00:00 Let's review what we built.
00:02 We defined a client to interact
00:05 with our HTTP service by creating a class
00:08 and having it derive from uplink.Consumer.
00:11 So we created blog_client and its consumer
00:13 so uplink can do its magic.
00:16 The next thing that we needed to do
00:17 was pass it the base url.
00:20 Here's one way to do that.
00:21 We could tell this class, it's always going to work
00:24 with that API, so you don't have
00:26 to pass this base url every time.
00:28 It's really nice to have this
00:29 if you're doing testing against your own APIs.
00:32 You could, say if you're in debug mode,
00:35 then you say, like a local host version,
00:37 otherwise use production or staging, whatever, right?
00:40 So this is really nice, it sort of sets it up.

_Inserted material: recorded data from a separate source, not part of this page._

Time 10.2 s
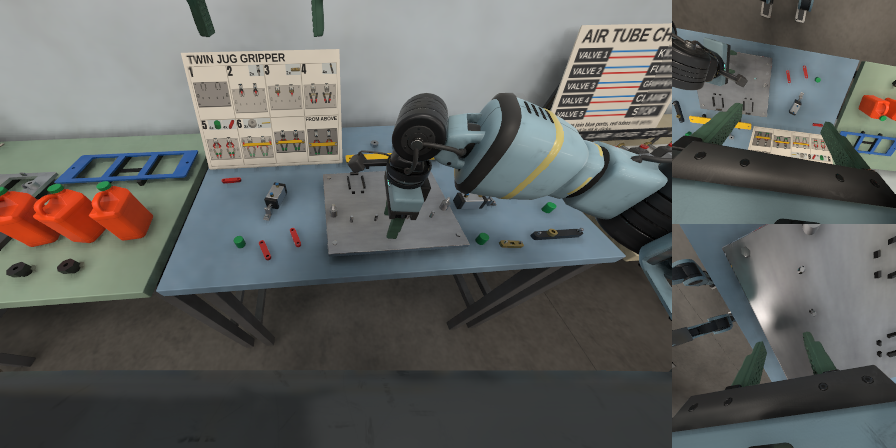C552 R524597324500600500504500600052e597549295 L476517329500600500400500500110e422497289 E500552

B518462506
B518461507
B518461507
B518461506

00:42 And then anytime we want to have an API point called,
00:46 we just write a method, decorate it with one of
00:49 the HTTP verbs, here we're using uplink.get/api/blog/post_id,
00:56 and that post_id is one of the arguments.
00:58 Now of course what we get back
00:59 is a request version of a response.
01:02 And notice, there's no real implementation,
01:04 but here's a nice chance to add a doc string
01:07 and add a little documentation.
01:08 So this is what I would think of as a raw API method.
01:12 Down here, we saw when we want to pass the body
01:15 sometimes that's a little cumbersome, doesn't really
01:17 give the consumer of the client a lot of help
01:21 on what to put, so we wrote this wrapper function.
01:23 It takes meaningful arguments, creates
01:25 some default values for us, and then calls
01:27 this hidden internal one that routes to our url/api/blog.
01:31 To create a new one, we just kind of pass on through.
01:34 Really really nice, and for that last part to work
01:37 when we did uplink.body, we had to specify JSON,
01:40 otherwise it's going to pass it as form encoded,
01:42 which, the server, if it doesn't want that,
01:44 it's going to get upset.
01:46 Here's what we got to do to built data servers,
01:48 and now we can just use it as if it was
01:50 a standard class, and all these things flow over
01:53 to the service, really really nice.